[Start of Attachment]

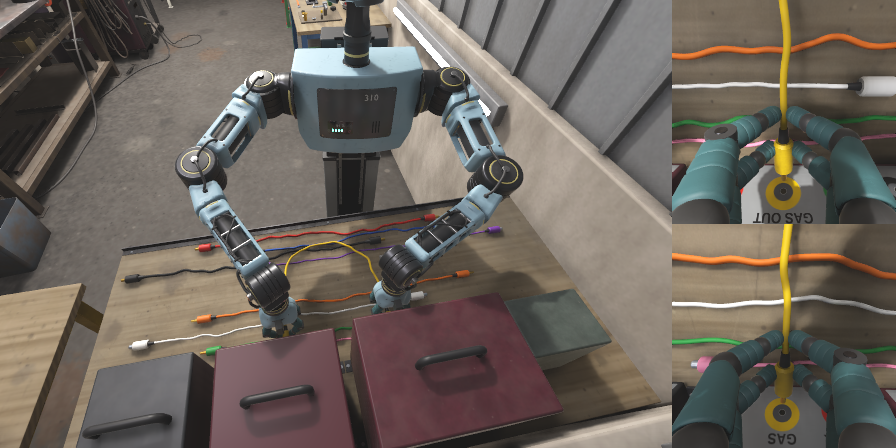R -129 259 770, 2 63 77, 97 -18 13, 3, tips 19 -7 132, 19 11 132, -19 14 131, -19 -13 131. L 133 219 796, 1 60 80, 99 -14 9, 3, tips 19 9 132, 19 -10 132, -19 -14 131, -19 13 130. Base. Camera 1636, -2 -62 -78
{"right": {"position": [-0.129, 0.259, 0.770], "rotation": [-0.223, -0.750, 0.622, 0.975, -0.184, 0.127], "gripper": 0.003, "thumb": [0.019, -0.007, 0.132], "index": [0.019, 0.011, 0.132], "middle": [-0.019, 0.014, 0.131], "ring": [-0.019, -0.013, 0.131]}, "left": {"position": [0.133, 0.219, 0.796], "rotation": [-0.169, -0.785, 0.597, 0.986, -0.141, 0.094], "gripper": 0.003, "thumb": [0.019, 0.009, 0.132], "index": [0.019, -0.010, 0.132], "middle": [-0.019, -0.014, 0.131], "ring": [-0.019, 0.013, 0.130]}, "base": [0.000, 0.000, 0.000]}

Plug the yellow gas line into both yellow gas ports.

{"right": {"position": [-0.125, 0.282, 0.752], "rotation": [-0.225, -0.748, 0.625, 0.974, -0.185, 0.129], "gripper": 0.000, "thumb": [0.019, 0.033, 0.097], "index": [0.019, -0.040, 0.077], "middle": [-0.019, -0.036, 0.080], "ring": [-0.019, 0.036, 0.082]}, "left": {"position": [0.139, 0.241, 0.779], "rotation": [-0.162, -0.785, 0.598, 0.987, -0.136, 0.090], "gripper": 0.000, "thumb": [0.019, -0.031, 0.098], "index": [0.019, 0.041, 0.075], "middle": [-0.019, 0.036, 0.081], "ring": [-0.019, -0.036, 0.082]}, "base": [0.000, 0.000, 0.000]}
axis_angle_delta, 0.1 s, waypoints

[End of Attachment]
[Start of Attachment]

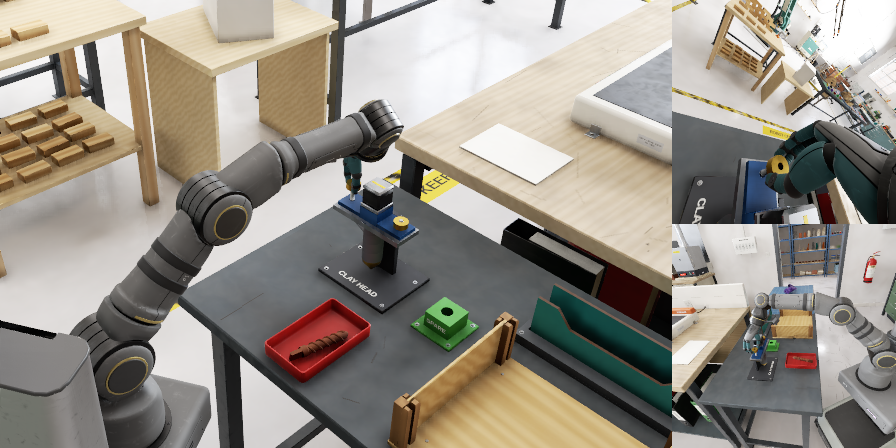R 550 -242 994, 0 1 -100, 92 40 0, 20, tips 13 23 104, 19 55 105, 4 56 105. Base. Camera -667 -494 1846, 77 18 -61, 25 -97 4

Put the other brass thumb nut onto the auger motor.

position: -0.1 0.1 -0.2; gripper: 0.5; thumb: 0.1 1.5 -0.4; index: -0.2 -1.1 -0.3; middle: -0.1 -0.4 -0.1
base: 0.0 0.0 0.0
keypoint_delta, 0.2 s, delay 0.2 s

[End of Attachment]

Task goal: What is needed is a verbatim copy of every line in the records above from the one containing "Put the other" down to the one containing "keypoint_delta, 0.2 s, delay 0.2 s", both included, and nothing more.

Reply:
Put the other brass thumb nut onto the auger motor.

position: -0.1 0.1 -0.2; gripper: 0.5; thumb: 0.1 1.5 -0.4; index: -0.2 -1.1 -0.3; middle: -0.1 -0.4 -0.1
base: 0.0 0.0 0.0
keypoint_delta, 0.2 s, delay 0.2 s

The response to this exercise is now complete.